You can't easily assert on the mock if you've moved it into the LimitTracker. The standard solution is to use Rc<RefCell<...>> or to structure the mock so you can retrieve state. For simple mocks, a common pattern is to wrap the mock in Rc so you can share it.

use std::rc::Rc;

#[test]
fn test_limit_tracker_sends_message() {
    let mock = Rc::new(MockMessenger::new());
    // Clone the Rc to pass ownership to LimitTracker.
    // The underlying data is shared, not copied.
    let mut tracker = LimitTracker::new(Box::new(MockWrapper(Rc::clone(&mock))));

    tracker.send_message("Test message");

    // Assert on the original Rc handle.
    assert_eq!(mock.sent_messages.borrow().len(), 1);
}

// Wrapper to convert Rc<MockMessenger> into Box<dyn Messenger>
struct MockWrapper(Rc<MockMessenger>);

impl Messenger for MockWrapper {
    fn send(&self, message: &str) {
        self.0.send(message);
    }
}

This adds boilerplate. For production code, you might reach for a crate like mockall that generates these wrappers automatically. For learning and simple cases, the Rc pattern works. It highlights a core Rust concept: shared ownership via Rc allows multiple parts of the code to access the same data, while RefCell handles the mutation.

Pitfalls and compiler errors

Mocking in Rust exposes a few common traps.

Trait bound errors. If you forget to implement the trait for your mock, the compiler rejects the code with E0277 (the trait bound MockMessenger: Messenger is not satisfied). This is a compile-time safety check. You can't accidentally pass the wrong type.

Borrow panics. If your mock calls borrow_mut() while a previous borrow is still active, RefCell panics. This happens if you hold a reference to the mock's data across a call.

// BAD: Holding a borrow across a mutation
let messages = mock.sent_messages.borrow();
tracker.send_message("Oops"); // Panics! borrow_mut fails because borrow is active.

Drop the borrow before calling the method. The guard must be released.

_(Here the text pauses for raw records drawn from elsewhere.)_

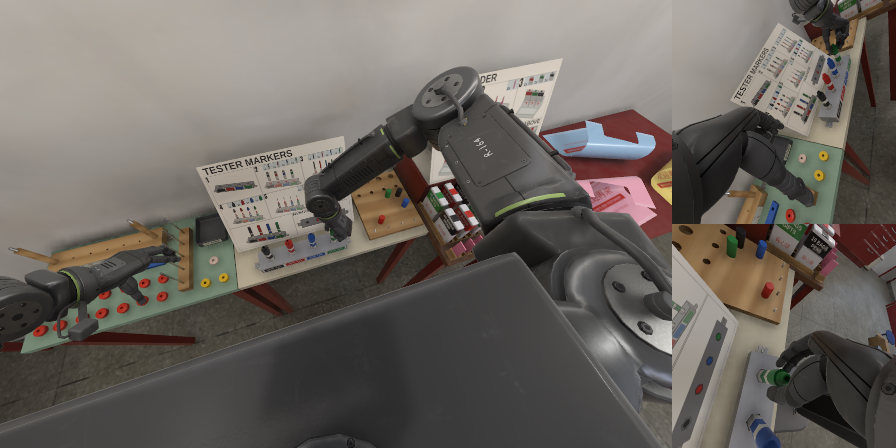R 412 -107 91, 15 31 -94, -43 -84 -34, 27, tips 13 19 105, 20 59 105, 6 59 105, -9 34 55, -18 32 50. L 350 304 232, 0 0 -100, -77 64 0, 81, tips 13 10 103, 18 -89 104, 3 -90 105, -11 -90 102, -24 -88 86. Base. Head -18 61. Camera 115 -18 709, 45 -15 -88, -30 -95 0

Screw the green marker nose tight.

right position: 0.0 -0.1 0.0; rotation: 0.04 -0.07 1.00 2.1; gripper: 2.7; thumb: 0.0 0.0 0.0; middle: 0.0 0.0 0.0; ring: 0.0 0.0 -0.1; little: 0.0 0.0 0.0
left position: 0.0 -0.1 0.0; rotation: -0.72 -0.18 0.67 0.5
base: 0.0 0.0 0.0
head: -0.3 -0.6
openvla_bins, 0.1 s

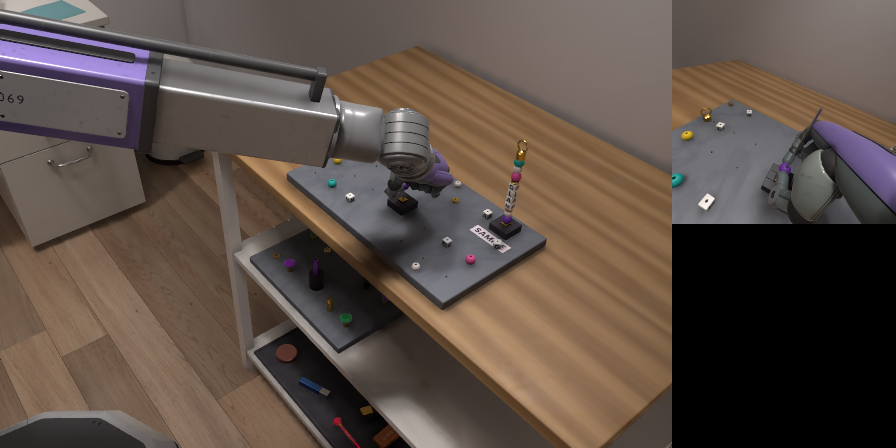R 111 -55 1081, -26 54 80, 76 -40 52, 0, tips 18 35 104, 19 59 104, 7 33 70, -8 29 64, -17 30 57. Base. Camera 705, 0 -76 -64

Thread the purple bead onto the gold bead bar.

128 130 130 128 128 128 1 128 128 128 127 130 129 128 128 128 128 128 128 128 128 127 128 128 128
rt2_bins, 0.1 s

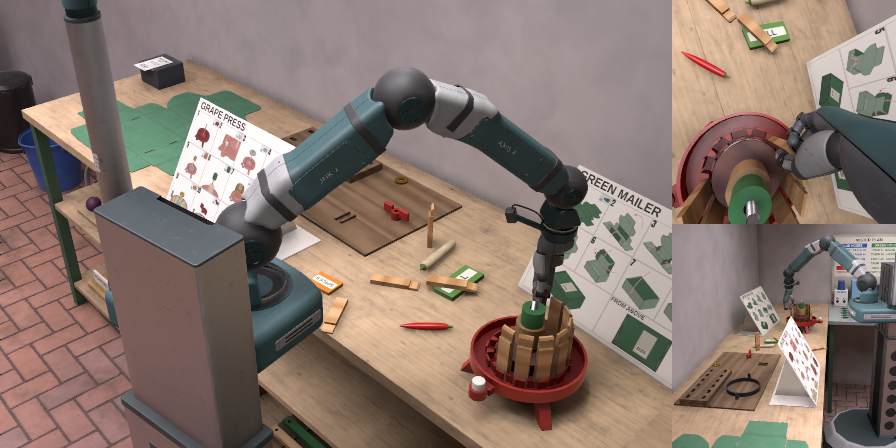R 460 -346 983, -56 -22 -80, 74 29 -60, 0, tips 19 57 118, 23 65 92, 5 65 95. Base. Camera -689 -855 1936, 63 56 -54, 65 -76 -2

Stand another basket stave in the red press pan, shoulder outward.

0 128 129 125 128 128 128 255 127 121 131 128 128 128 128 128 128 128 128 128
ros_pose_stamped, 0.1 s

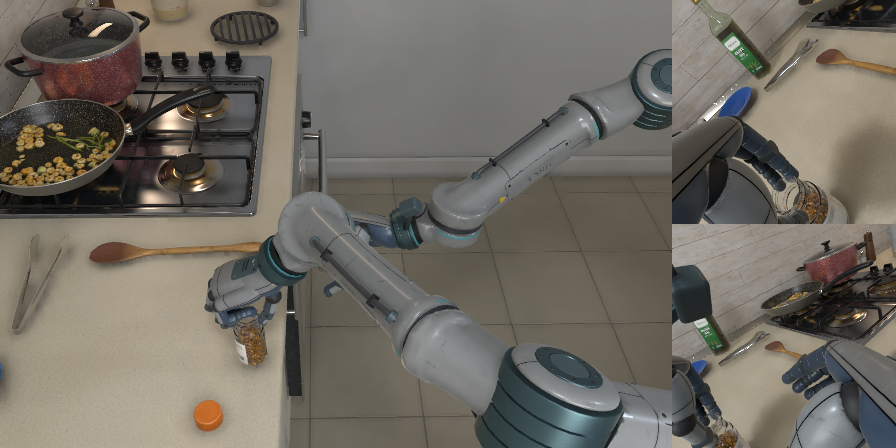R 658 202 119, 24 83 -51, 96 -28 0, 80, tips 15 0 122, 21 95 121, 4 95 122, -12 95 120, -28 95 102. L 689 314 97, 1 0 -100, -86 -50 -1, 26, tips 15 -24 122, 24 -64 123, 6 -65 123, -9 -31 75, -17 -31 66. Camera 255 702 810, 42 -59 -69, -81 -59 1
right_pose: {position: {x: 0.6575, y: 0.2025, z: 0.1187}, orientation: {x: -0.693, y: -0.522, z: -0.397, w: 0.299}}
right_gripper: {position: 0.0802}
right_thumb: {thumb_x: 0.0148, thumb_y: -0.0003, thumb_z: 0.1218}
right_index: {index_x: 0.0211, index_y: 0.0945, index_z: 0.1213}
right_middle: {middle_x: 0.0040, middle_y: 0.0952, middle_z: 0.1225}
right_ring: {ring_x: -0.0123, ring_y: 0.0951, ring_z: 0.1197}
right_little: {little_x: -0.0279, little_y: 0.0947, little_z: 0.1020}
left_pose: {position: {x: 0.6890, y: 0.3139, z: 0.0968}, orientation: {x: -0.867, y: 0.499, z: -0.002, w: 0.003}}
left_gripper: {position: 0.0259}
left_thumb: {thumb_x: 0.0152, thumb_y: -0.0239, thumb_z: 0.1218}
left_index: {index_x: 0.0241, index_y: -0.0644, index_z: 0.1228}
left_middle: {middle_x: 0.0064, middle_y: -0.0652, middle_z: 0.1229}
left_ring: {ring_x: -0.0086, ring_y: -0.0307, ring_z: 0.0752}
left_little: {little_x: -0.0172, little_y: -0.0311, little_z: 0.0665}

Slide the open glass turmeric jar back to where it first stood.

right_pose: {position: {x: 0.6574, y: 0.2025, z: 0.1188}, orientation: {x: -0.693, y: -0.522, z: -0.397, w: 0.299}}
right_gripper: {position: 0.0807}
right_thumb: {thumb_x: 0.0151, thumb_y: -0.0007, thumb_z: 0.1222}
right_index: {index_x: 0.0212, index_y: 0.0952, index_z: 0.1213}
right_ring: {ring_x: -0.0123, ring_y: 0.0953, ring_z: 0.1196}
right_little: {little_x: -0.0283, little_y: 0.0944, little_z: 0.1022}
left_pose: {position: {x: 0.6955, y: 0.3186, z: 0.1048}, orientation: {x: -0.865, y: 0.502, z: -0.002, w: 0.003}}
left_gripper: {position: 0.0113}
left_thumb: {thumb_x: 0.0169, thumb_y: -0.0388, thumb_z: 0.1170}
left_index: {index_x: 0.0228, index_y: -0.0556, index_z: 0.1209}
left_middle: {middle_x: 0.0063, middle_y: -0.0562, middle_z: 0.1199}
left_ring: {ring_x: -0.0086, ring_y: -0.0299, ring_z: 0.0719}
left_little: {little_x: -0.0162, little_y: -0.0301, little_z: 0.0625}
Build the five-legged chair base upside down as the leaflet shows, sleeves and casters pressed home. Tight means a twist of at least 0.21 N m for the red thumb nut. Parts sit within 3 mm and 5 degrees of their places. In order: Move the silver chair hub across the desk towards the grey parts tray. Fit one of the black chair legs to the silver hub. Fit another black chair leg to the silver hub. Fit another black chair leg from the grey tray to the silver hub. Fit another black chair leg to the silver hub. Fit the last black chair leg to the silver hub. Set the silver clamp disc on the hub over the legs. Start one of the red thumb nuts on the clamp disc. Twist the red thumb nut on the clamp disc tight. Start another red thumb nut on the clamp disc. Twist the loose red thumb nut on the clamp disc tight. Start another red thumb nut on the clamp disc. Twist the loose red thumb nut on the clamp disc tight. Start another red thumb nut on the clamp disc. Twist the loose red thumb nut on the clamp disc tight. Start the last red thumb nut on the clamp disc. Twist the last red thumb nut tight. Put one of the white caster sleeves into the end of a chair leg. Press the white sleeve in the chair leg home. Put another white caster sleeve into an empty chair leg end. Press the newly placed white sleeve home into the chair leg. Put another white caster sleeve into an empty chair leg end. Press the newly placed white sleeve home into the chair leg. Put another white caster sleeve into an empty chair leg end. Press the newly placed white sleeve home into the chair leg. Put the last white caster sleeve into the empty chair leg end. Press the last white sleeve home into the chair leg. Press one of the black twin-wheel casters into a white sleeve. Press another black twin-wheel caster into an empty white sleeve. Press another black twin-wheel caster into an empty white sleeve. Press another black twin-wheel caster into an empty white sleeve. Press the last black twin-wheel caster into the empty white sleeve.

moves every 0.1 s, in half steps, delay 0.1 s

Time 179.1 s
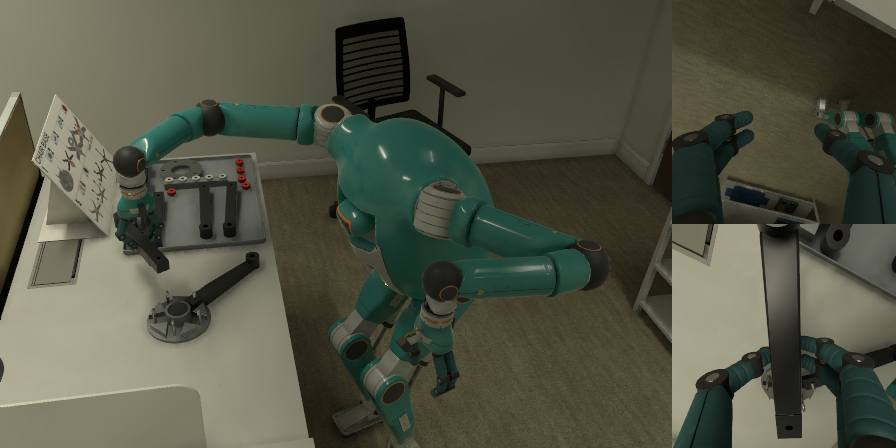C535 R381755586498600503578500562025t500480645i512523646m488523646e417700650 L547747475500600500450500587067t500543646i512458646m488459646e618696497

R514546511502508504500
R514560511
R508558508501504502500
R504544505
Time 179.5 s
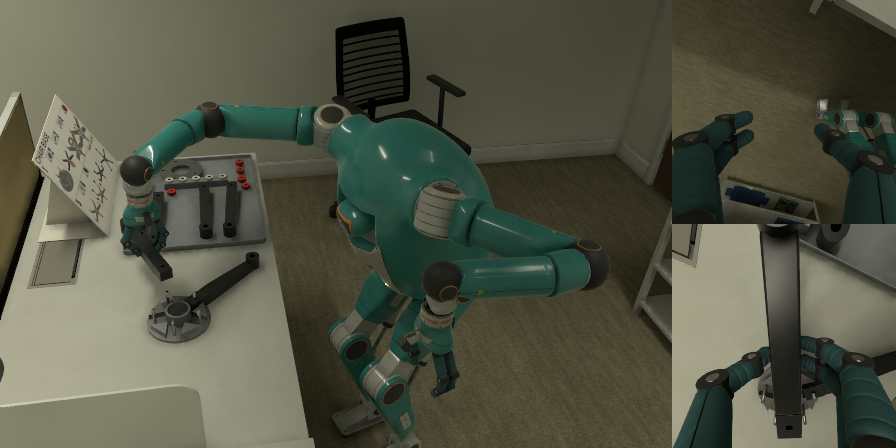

Thread safety. RefCell is not thread-safe. If your trait is called from async code or multiple threads, RefCell will panic or cause data races. Use std::sync::Mutex instead. Mutex checks locks at runtime and works across threads. The API is similar, but Mutex requires lock() which returns a Result.

State leakage. Mocks must be fresh per test. If you reuse a mock instance, state from one test can bleed into another. Always create a new mock in each test function. Rust's ownership system helps here. If the mock is owned by the test, it's dropped when the test ends.

Decision matrix

Choose your mocking strategy based on the constraints of your trait and test environment.

Use a hand-rolled RefCell mock for single-threaded unit tests where you need to record multiple values and want minimal dependencies. Use a Mutex-wrapped mock when your trait is called from async code or multiple threads; RefCell panics on concurrent access, while Mutex provides safe synchronization. Use Cell<T> for mocks that only need to store a single simple value like a boolean flag or a counter; Cell is slightly faster and doesn't allocate, but only works for Copy types. Reach for a mocking crate like mockall when your trait has many methods, complex generics, or associated types; hand-rolling becomes tedious and error-prone, and mockall generates the boilerplate automatically.

Where to go next

Design for injection, test for free. If your code accepts traits, your mocks are just another implementation. Trust the borrow checker when it rejects your mock setup; it's usually catching a lifetime issue that would cause a panic later. Mock the interface, not the implementation, and your tests will stay robust as the code evolves.